El delgado cuerpo se irguió, imperioso, como ordenando a la muerte que esperara.
- Yo sabia la existencia de fuerzas celestes... o infernales... (no lo sé bien aún), que
favorecían la llegada del rey. Las empleé, y también a este, no en mi provecho, sino en
beneficio de la lealtad jurada a mi propio soberano, Astiages, el cual necesitaba un Ciro, a
menos de consentir que el reino se despedazara. Después, por su crueldad, Astiages
perdió el derecho a mi juramento. Pero yo aún era un medo. Vi en Ciro la única
esperanza, la mejor esperanza del país de Media, porque ha sido un buen rey para
nosotros también, honrándonos en sus dominios casi igual que a los persas. ¿Lo
comprendes, paisano del rey?
Unos sombríos ojos buscaron a Everard con vaga mirada.
- Yo quería capturarte, coger tu aparato, aprender su uso y luego matarte, sí; pero no
por mi bien, sino por el del reino. Temía que te llevaras al rey a vuestra patria, adonde sé
que él anhela ir. Y entonces, ¿qué sería de nosotros? Sé piadoso, puesto que tú también
has de esperar merced.
- Lo seré - prometió Everard -; el rey se quedará.
- Está bien - suspiró Harpago -. Creo que dices verdad. No me atrevo a pensar de otro
modo. Así, pues, ¿me he redimido - preguntó ansioso - del asesinato que cometí por
orden de mi rey, dejando en la montaña a un niño indefenso y viéndole morir? ¿Me he
redimido, paisano del rey? Porque fue la muerte de aquel príncipe lo que casi nos llevó a
la ruina... pero encontré otro Ciro, y nos salvamos. ¿Me he redimido?

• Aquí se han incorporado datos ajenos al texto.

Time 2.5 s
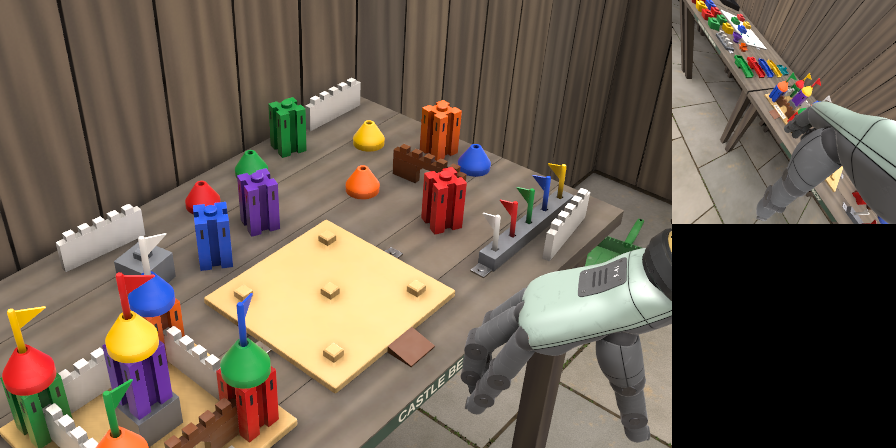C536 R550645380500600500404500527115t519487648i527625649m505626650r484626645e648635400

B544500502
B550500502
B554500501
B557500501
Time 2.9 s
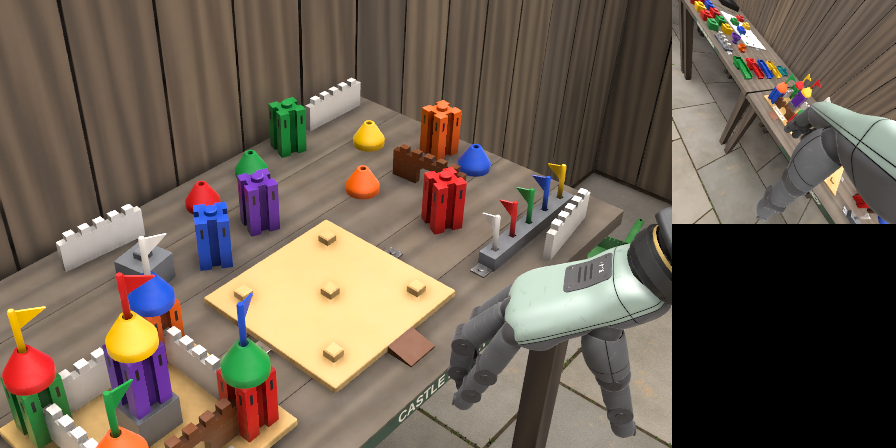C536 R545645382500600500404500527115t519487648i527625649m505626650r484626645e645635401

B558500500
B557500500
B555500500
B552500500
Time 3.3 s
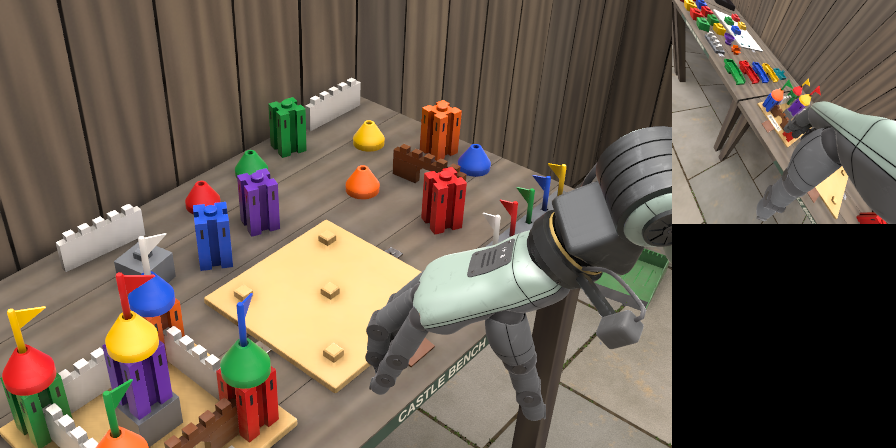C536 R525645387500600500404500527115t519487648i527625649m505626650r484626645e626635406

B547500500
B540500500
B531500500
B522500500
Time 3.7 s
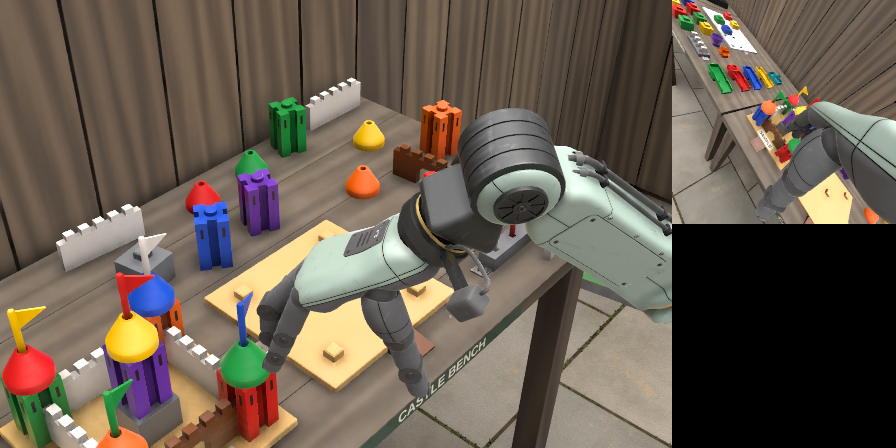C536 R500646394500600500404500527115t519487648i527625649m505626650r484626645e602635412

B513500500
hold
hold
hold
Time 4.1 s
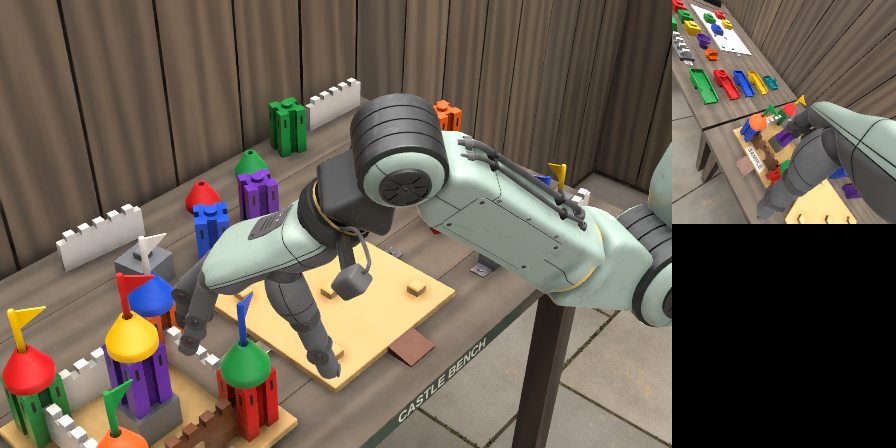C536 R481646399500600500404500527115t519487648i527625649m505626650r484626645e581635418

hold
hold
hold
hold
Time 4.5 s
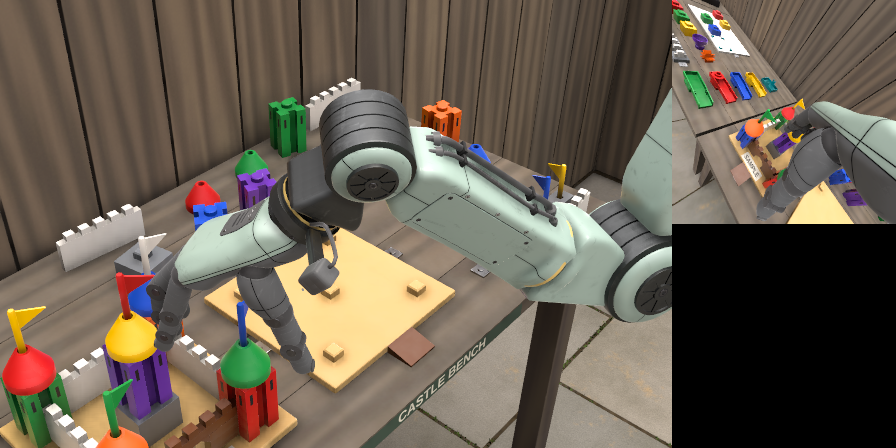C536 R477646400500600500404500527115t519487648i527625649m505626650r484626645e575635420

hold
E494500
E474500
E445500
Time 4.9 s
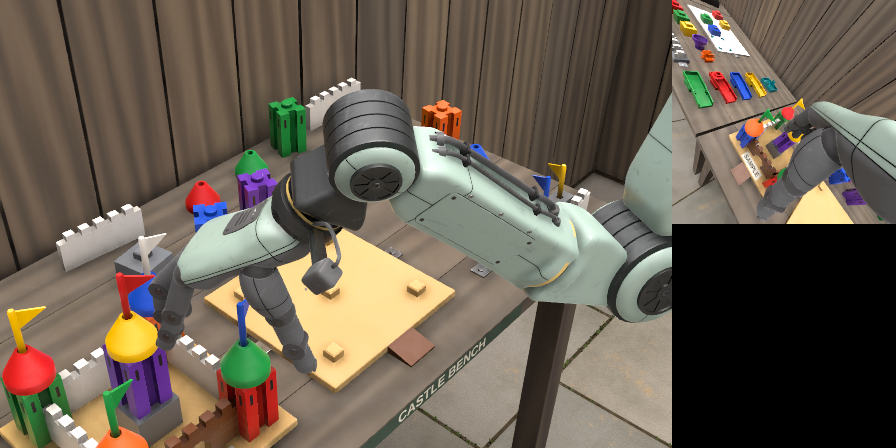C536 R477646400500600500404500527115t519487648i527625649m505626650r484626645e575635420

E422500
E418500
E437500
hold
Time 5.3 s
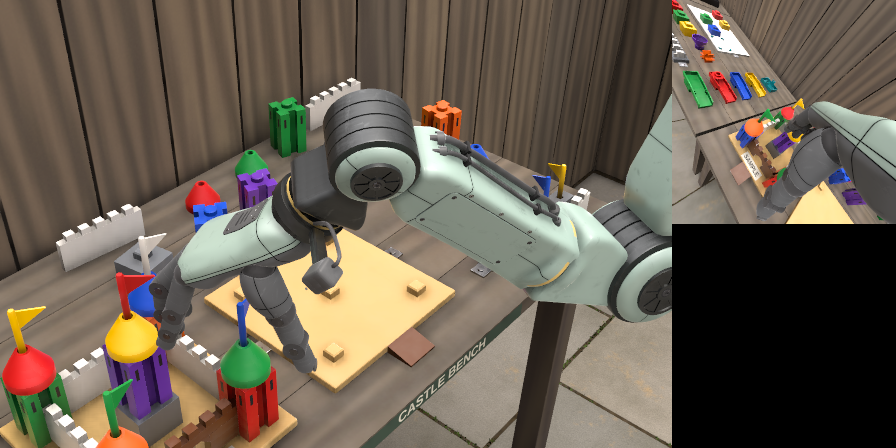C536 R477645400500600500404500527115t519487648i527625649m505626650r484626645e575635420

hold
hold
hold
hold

- Te has redimido - contestó Everard, preguntándose hasta qué punto podía él
absolver. Harpago cerró los ojos.
- Entonces, déjame - dijo como el débil eco de una orden.

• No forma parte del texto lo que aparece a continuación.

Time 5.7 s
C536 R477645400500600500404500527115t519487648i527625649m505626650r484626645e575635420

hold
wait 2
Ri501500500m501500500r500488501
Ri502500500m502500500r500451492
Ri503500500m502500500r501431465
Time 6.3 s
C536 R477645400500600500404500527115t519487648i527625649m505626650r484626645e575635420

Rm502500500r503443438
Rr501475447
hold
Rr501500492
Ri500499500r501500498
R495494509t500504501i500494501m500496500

Everard le dejó en tierra y se hizo atrás cojeando. Los dos persas se arrodillaron junto a
su jefe, realizando ciertos ritos. El tercer hombre volvió a su contemplación. Everard se
sentó bajo un árbol, desgarró una tira de la capa y vendó sus heridas. La de la pierna
necesitaría cuidados. Tenía que encontrar su saltatiempos. No sería divertido, pero ya se
lo arreglaría, y pronto un médico de la Patrulla podría curarle en pocas horas con una
ciencia médica ignorada en su época de origen.
Se dirigiría a cualquier oficina sucursal, de ambiente oscuro, porque en la del siglo XX
le harían demasiadas preguntas a las que no podría contestar, pues si los superiores
averiguaban sus propósitos, se los prohibirían, casi de seguro.